2265 - Developing Standardized Online Adaptive Automated Templates for Ongoing Clinical Trials: Methodology from the Janus Rectal Cancer Trial
Presenter(s)
Y. F. Wang1, J. Pasetsky1, A. C. Riegel1, V. Arora1, T. Ivanova1, M. Price1, D. P. Horowitz1, T. J. FitzGerald2, and L. A. Kachnic1; 1Department of Radiation Oncology, Columbia University Irving Medical Center, New York, NY, 2University of Massachusetts Chan Medical School, Worcester, MA
Purpose/Objective(s): Online adaptive radiation therapy (OART) enhances treatment precision by adapting to daily anatomical variations. However, the lack of standardized OART templates and guidelines has impeded its adoption in clinical trials. We hypothesize that a standardized OART planning template can be developed and integrated into an existing trial without compromising radiation compliance or treatment efficiency.
Materials/Methods: A multidisciplinary team, including our adaptive program’s radiation oncologists, physicists, and national quality assurance (QA) leadership, collaborated to develop a unique adaptive template for the JANUS Rectal Cancer Trial, a randomized phase II/III multi-institutional study on nonoperative management following total neoadjuvant therapy for locally advanced rectal cancer. Intensity modulated radiation was 4500 cGy in 25 fractions, plus a 900 cGy boost in 5 fractions. Three primary steps guided OART template design and integration. First, the adaptive workflow was defined by listing all procedural and technical requirements compliant with JANUS. Second, automated contours were designed per the trial’s radiation directives (e.g., CTV_54 = [GTV_54 + 1.5 cm margin] + mesorectum - sacrum - bladder - muscle). Lastly, constraints were prioritized in the automated template based on protocol-defined tumor and organs at risk (OAR) dose limits, ensuring consistent plan quality for adaptive fractions. Time from initial CBCT to beam-on was recorded and dosimetric comparisons between adaptive and non-adaptive plans over 30 fractions were performed using a two-sided t-test (a = 0.05).
Results: OART was successfully implemented for a JANUS trial patient, meeting all protocol requirements and receiving QA approval.
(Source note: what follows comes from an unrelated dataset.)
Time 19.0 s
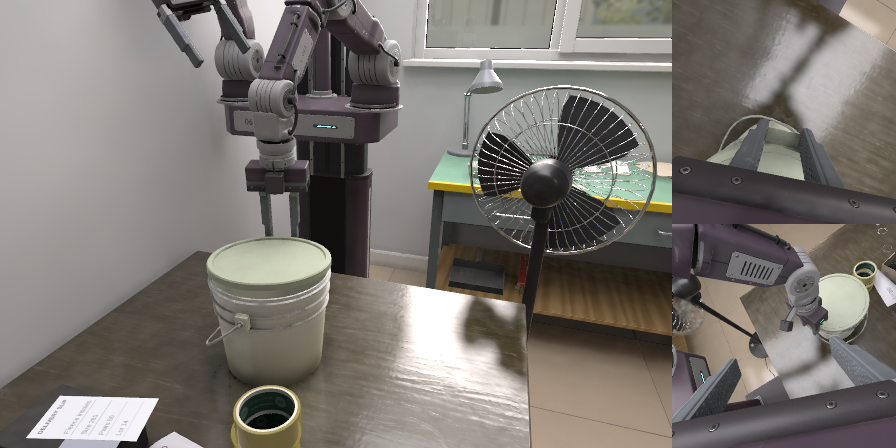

The time from initial CBCT to beam-on ranged from 16 to 19 minutes. Using the adaptive plan, dosimetric comparisons revealed significantly improved target coverage for both PTV_4500 (p < 0.001) and PTV_5400 (p < 0.001), with the median V100% for PTV_5400 increasing from 89.3% (interquartile range: 86.4–91.7%) to 99% (98.7–99.1%). Bladder sparing was also enhanced (p < 0.001), as V3500 decreased from 40.3% (37.5–42.3%) to 29.7% (27.9–31.1%). Deformable-registration–based accumulated dose analysis was performed for validation and trial reporting. Target coverage improved, and OAR dose was lower in accumulated adaptive plans versus scheduled plans. The patient achieved a clinical complete response based on MRI, sigmoidoscopy and ctDNA assay with normal anorectal and urinary function.
Conclusion: Our findings demonstrate the feasibility and potential clinical benefit of incorporating OART using a standardized template in a complex radiation trial. This practical framework underscores the importance of structured guidelines for widespread OART adoption.
JANUS Rectal Cancer Trial ID: NCT05610163, and IRB: AAAU6635.